While President Obama championed stricter gun control laws in a CNN-hosted town hall in Virginia Thursday night, Donald Trump was in Vermont criticizing gun-free zones throughout the country. "You know what a gun-free zone is to a sicko?" Trump asked at his campaign rally. "That's bait." The GOP front-runner has continuously advocated for upholding the Second Amendment right to bear arms, but his stance on gun-free zones shows just how far Trump's willing to go on the gun issue.
Not only do some military bases have gun-free areas, but schools across the country are also considered gun-free zones, meaning no one can carry a firearm of any kind on campus. Trump promised to eliminate all such restrictions as soon as he becomes president. "I will get rid of gun-free zones on schools, and — you have to — and on military bases," he said Thursday. "My first day, it gets signed, okay? My first day. There's no more gun-free zones." Trump has called for an end to gun-free zones since entering the presidential race, saying in July: "We have to get rid of that whole gun-free zone nonsense and just stop it. We gotta stick up for the Second Amendment."
Following the Paris attacks and San Bernardino shooting, Trump even claimed that the massacres could have been prevented if the victims had guns. He told CBS News: "If you look at Paris, they didn't have guns, and they were slaughtered. If you look at what happened in California, they didn't have guns, and they were slaughtered... They could've protected themselves if they had guns."
Ironically — or perhaps hypocritically — guns are banned at the Trump National Golf Club in Los Angeles and the Trump International Hotel Waikiki Beach Walk in Honolulu, according to Think Progress.
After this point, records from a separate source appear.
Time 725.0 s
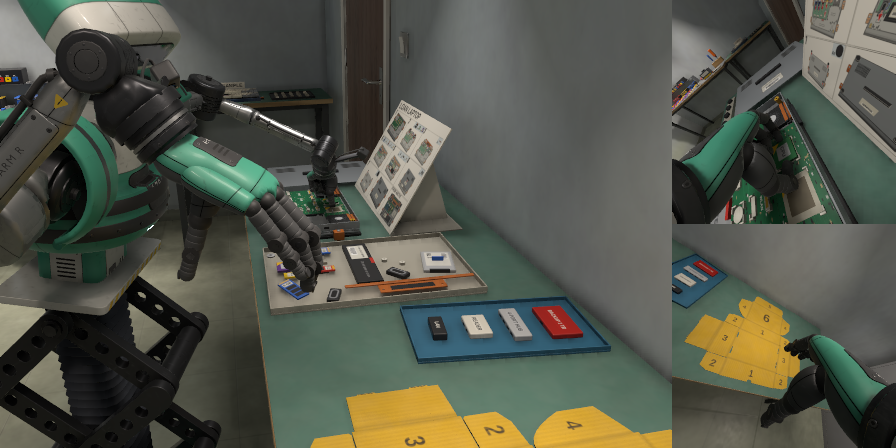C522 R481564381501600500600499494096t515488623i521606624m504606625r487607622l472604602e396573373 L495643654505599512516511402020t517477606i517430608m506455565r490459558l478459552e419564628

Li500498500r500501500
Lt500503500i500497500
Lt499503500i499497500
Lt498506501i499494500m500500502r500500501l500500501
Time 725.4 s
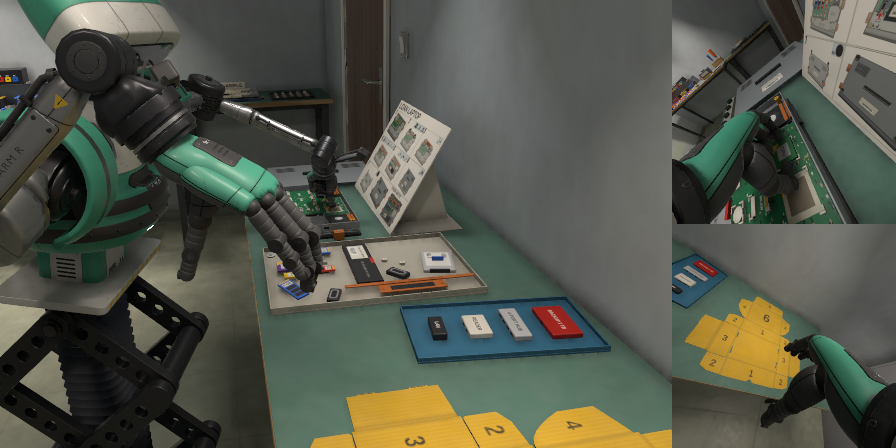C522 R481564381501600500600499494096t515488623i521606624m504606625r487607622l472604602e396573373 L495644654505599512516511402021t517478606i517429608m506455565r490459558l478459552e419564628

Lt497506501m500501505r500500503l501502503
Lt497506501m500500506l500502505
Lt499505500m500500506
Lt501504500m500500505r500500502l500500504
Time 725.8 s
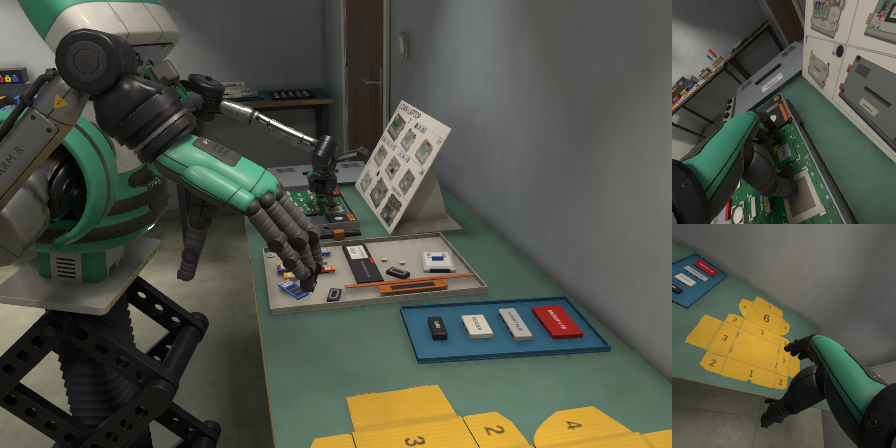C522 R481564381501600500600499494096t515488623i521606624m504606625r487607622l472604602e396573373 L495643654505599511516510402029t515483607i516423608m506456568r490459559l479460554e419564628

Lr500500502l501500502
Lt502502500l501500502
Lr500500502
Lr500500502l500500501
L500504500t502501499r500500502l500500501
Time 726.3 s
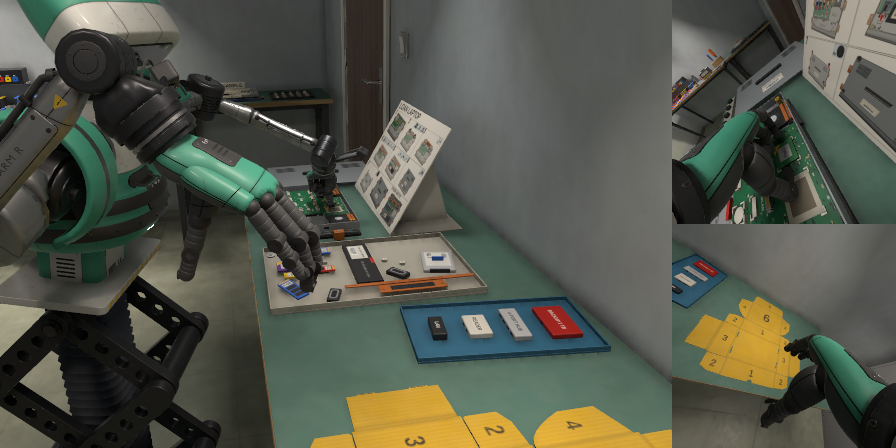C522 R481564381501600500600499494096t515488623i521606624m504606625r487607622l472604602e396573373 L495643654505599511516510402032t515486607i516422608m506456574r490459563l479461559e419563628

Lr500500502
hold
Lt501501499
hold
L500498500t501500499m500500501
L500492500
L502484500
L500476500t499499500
Gun-free school zones were first enacted by the 1990 Gun-Free School Zones Act, which prohibited anyone from knowingly possessing a firearm in a school zone. The Supreme Court found the law unconstitutional, and a new version was adopted in 1996 clarifying that the gun "has moved in or otherwise affects interstate commerce" in order to quantify a federal offense. A similar 1994 law, the Gun-Free Schools Act, requires states that receive federal funding for education to introduce zero-tolerance laws for students who bring guns to school. Some states have an exception for people with concealed carry permits, but these federal laws generally make schools completely free of firearms.
Though Trump claims he'll get rid of gun-free school zones on his first day in the Oval Office, that's not possible. A law that's already been approved by Congress and signed into law can't be signed away by a new president — that's just not how the federal government works. Either Trump doesn't realize the authoritative limitations of the presidency, or he doesn't know these laws exist.
Regardless, Trump's stance that students, teachers, and administrators should be allowed to have guns at school is a clear indication of how far he'll go to defend the Second Amendment. Whether the answer to America's current gun violence problem is more guns or stricter regulations for buying weapons is already a heated topic in the 2016 election, and Trump intends to go all the way to the right. Not only is he defending the GOP's general ideology that Americans need guns to protect themselves, he's also asserting that there should be guns in schools. In stark opposition to Democrats, Trump will defend guns in every scenario.